A particular embodiment of a play-back device 31 is shown in FIG. 3. It has a connection 32 to a data processing device and consists of a storage unit 312, a cryptographic module 311, and an integrated play-back device 33. The connection of an external play-back device 33 is optional. In this case, the encrypted data and the key can be saved together in the play-back device. The data is then decrypted on demand.

Claims

1. Method for authorized decryption of encrypted data with the assistance of a minimum of two certificates in the following order:

a) Provision of encrypted data

b) Provision of a key, if the validity of the two certificates has been verified

c) Decryption of the data using the key

2. Method according to claim 1 in which the key is provided after having been determined with the help of the minimum two certificates.

3. Method according to claim 1 in which the key is provided over a data, telephone, or radio network.

4. Method according to claim 3, in which the key is provided in encrypted form.

5. Method according to claim 1, in which apart from the encrypted data additional information is provided to identify the encrypted data without the need for decryption.

6. Method according to claim 1, in which apart from the encrypted data additional information is provided to procure the key for decrypting the encrypted data.

7. Method according to claim 1, in which apart from the encrypted data additional information is provided which contains some of the encrypted data in unencrypted form.

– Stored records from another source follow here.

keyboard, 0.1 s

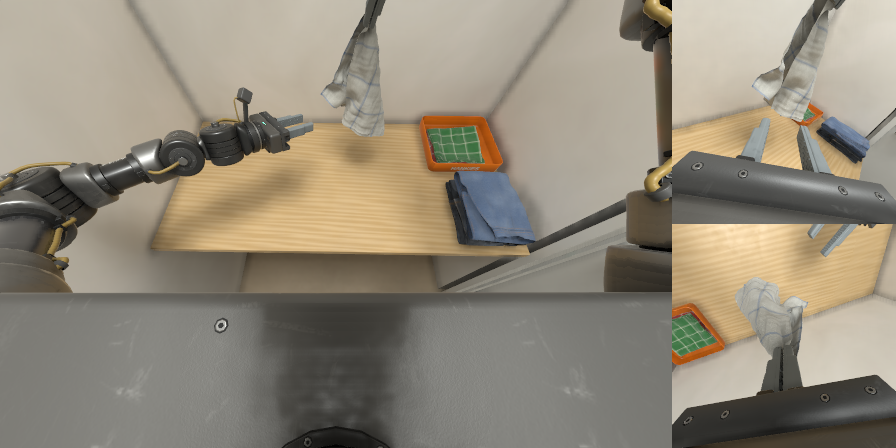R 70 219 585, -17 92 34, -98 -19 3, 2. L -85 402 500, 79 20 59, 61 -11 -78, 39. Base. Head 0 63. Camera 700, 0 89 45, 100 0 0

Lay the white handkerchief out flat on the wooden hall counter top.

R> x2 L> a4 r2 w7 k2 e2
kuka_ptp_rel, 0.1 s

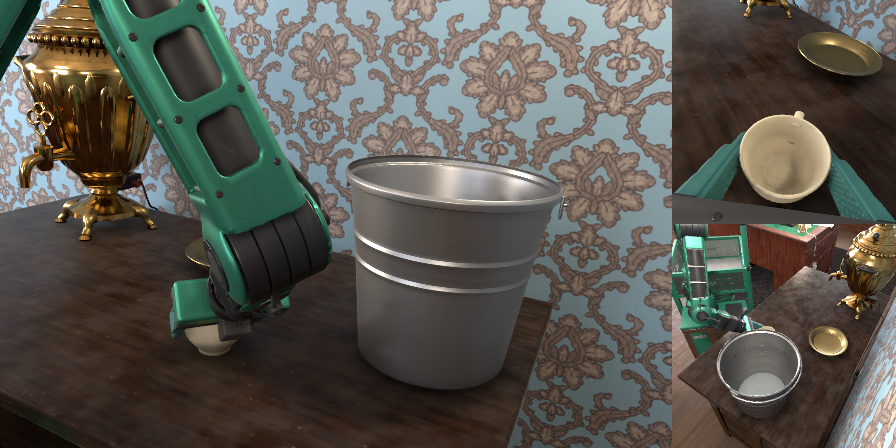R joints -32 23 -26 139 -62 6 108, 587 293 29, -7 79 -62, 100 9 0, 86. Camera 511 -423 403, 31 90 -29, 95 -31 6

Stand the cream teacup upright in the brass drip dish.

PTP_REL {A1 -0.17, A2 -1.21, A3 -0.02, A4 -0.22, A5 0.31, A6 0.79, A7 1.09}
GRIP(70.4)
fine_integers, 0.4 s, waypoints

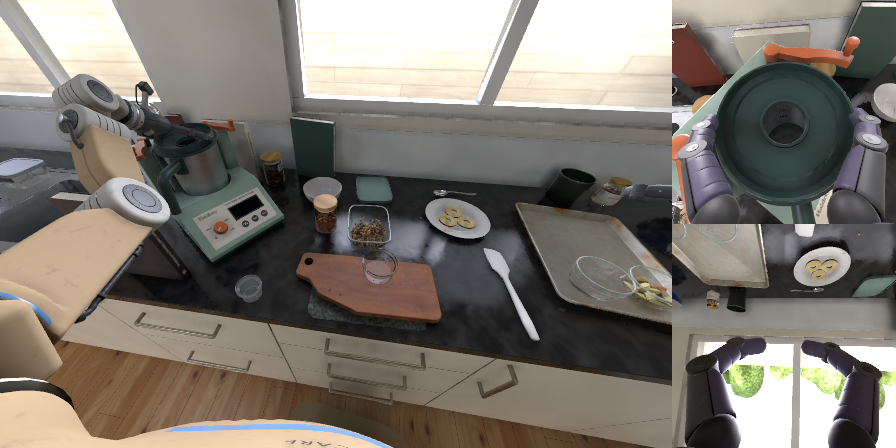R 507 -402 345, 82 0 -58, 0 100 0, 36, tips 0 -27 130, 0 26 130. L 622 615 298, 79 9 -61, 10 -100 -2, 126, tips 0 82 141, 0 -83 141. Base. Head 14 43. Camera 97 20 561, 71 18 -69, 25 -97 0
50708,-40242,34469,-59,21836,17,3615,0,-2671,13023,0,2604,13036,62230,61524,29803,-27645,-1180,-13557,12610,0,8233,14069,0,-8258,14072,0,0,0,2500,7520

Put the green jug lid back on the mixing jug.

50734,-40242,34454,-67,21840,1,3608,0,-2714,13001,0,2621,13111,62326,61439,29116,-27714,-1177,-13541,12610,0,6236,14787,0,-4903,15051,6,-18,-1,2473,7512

8. Method according to claim 1 in which the minimum two certificates comprise attribute and/or user certificates.

9. Method according to claim 1, in which the validity of the minimum two certificates is verified in a data processing device of an issuer or a user.

10. Method according to claim 1, in which the validity is verified in a portable data processing device, particularly a notebook, an electronic organizer or a mobile phone.

11. Method for an authorized execution of an encrypted data processing program in the following steps:

a) Decryption of the encrypted data processing program using methods according to claim 1.

b) Loading of the data processing program to the main memory of a data processing device.

c) Execution of the data processing program by the data processing device.

12. Method for an authorized play-back of encrypted acoustic and optical data in the following steps:

a) Decryption of the encrypted acoustic and optical data using the method according to claim 1.

b) Forwarding of the acoustic and optical data to a play-back device.

13. Computer program product, which can be directly or indirectly connected to the main memory of a computer and which consist of coded segments that provide a key if a minimum of two certificates are valid according to step c) of the method of claim 1.

14. System for authorized decryption of encrypted data, in particular for performing the method claim 1 with a cryptographic module and at least one storage unit with a minimum of two stored certificates.

15. System according to claim 14, in which the cryptographic module and the minimum of one storage unit with at least two stored certificates are intended for a chip card.

16. Chip card reader, in particular for use in a system for authorized decryption of encrypted data according to claim 14 with a storage unit containing one certificate.

17. Chip card reader, in particular for use in a system for authorized decryption of encrypted data according to claims 14 with a cryptographic module.